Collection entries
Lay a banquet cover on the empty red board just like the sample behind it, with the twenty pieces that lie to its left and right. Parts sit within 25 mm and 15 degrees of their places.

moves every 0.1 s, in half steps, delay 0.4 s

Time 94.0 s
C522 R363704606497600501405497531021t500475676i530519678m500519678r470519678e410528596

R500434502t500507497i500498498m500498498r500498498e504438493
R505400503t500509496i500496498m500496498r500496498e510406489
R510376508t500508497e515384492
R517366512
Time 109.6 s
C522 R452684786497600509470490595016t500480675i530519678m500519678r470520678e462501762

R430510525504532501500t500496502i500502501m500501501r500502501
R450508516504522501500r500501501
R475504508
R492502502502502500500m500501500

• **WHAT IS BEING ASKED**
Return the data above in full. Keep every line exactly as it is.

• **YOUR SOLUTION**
Lay a banquet cover on the empty red board just like the sample behind it, with the twenty pieces that lie to its left and right. Parts sit within 25 mm and 15 degrees of their places.

moves every 0.1 s, in half steps, delay 0.4 s

Time 94.0 s
C522 R363704606497600501405497531021t500475676i530519678m500519678r470519678e410528596

R500434502t500507497i500498498m500498498r500498498e504438493
R505400503t500509496i500496498m500496498r500496498e510406489
R510376508t500508497e515384492
R517366512
Time 109.6 s
C522 R452684786497600509470490595016t500480675i530519678m500519678r470520678e462501762

R430510525504532501500t500496502i500502501m500501501r500502501
R450508516504522501500r500501501
R475504508
R492502502502502500500m500501500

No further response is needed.